In this paper, a concurrent optimization method of compliant structures embedded with movable piezoelectric actuators considering fundamental frequency constraints is proposed, where the position of the embedded piezoelectric actuators and the topology of the host structure are simultaneously optimized. The objective of the optimization is to maximize the output displacement with considering the fundamental frequency constraint and the volume constraint. The SIMP-based computational framework is developed, in which the embedded actuators are described by a modified K–S function and projected into a density field to avoid remeshing the grid (Wang et al. 2020). To address the non-differentiability issue, an efficient p-norm approximation function for the fundamental frequency constraint is applied. The gradient-based optimizer is used to update the design variables and the sensitivities are computed using the adjoint method. Several numerical examples are investigated to validate the effectiveness of the proposed method.

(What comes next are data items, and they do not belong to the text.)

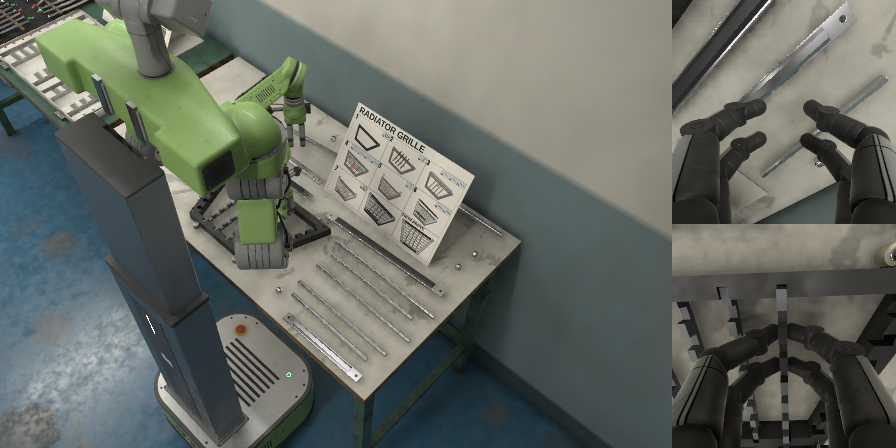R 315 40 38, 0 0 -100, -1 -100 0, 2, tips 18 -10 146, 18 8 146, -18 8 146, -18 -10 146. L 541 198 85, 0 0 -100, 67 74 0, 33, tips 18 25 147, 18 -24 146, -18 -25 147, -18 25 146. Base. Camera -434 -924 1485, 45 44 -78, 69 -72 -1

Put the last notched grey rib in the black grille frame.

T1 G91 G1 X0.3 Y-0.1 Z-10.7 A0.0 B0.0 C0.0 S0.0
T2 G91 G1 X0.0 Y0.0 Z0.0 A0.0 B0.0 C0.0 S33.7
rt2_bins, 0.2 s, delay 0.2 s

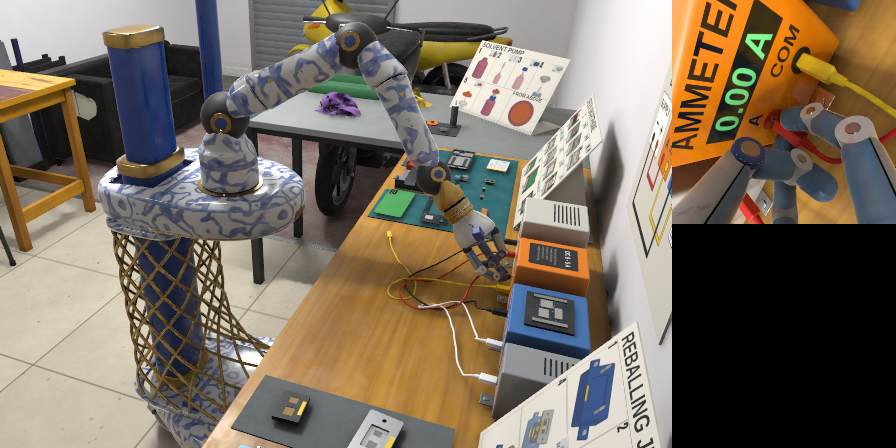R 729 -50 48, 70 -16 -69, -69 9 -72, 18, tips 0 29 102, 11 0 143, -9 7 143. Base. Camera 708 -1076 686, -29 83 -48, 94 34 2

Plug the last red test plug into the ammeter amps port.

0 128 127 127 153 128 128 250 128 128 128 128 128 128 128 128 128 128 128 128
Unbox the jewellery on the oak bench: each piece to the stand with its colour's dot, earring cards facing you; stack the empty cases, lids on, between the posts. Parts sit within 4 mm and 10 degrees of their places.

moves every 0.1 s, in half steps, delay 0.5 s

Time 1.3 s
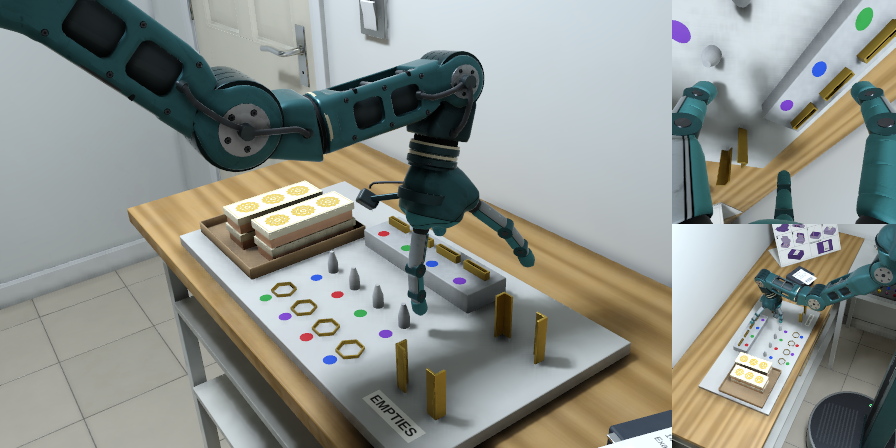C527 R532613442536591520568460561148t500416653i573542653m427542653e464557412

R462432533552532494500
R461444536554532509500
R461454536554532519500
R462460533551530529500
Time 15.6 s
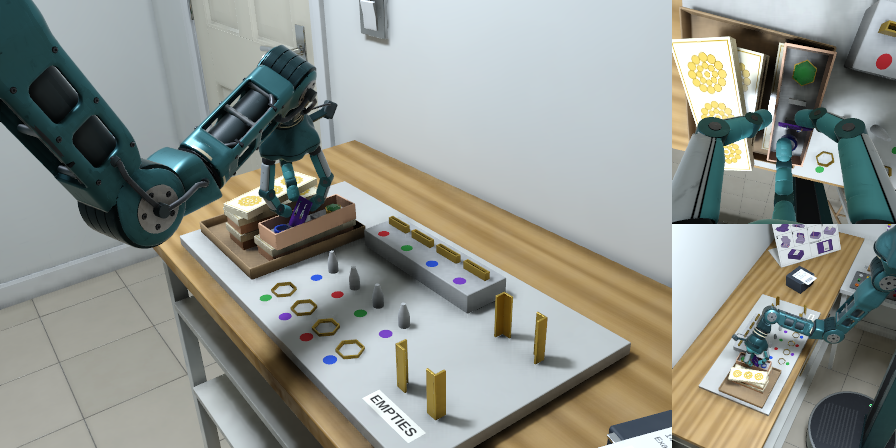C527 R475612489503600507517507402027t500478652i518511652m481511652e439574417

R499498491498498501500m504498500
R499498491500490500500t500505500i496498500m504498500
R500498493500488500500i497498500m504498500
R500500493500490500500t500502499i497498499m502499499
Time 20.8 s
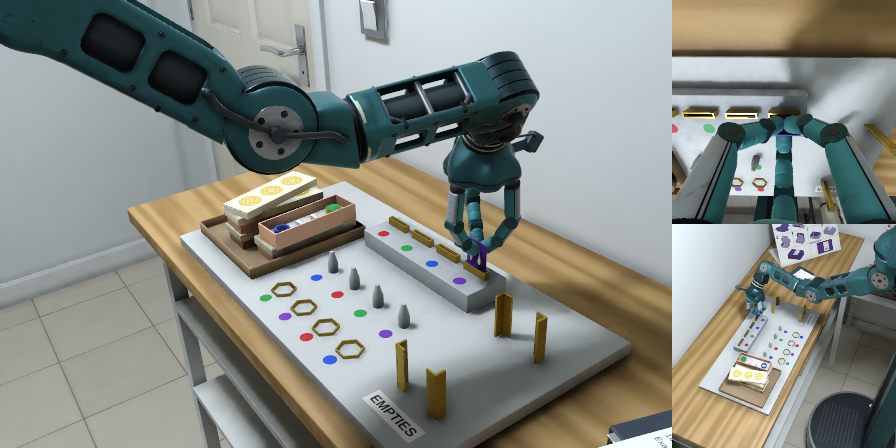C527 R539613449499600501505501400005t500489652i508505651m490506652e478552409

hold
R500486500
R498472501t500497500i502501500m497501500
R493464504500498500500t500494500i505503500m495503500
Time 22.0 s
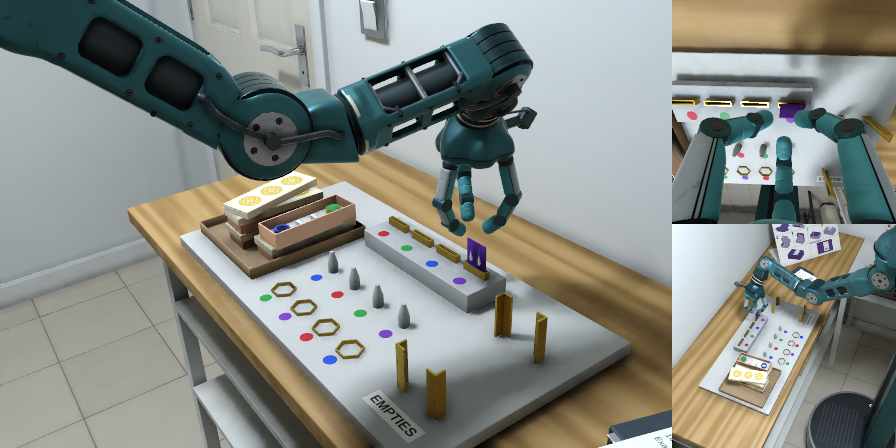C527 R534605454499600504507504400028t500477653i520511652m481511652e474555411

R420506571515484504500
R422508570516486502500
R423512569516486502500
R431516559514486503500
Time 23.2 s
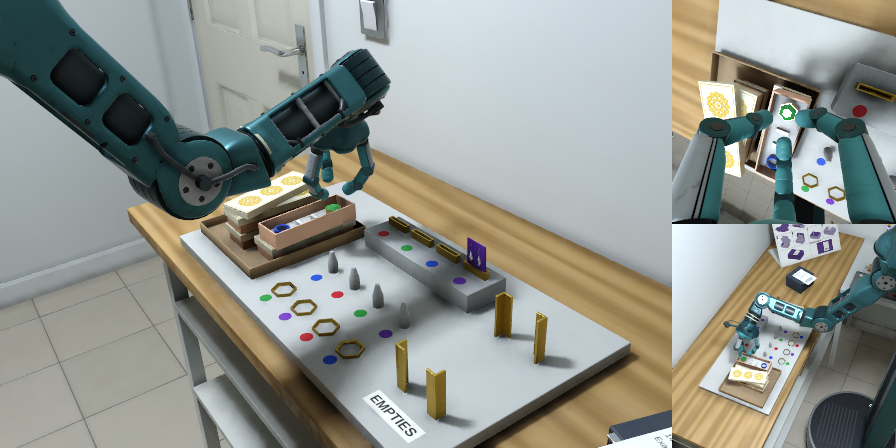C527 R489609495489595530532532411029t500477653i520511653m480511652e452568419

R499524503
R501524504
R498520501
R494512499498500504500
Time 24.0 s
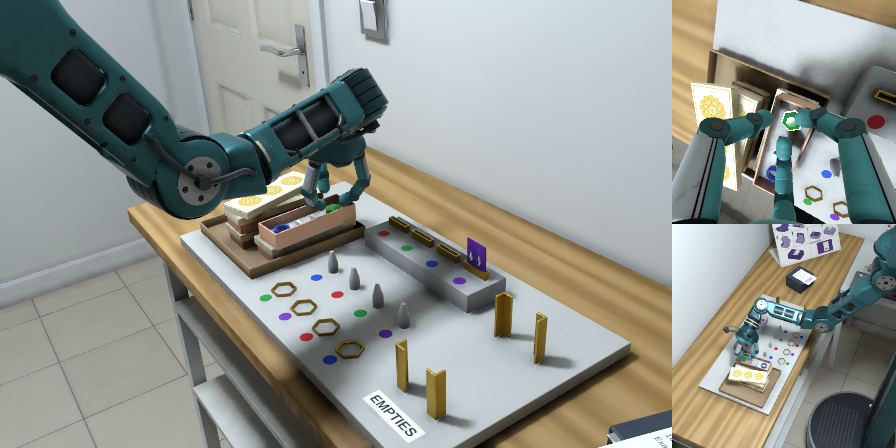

The rest of this paper is organized as follows: Sect. 2 introduces the electro-mechanical finite element model and the topology representation scheme of the piezo-embedded compliant mechanism. After that, the topology optimization formulation and sensitivity analysis are presented in Sect. 3. In Sect. 4, three numerical examples are investigated to demonstrate the effectiveness of the proposed method. Finally, Sect. 5 gives the conclusions of this paper.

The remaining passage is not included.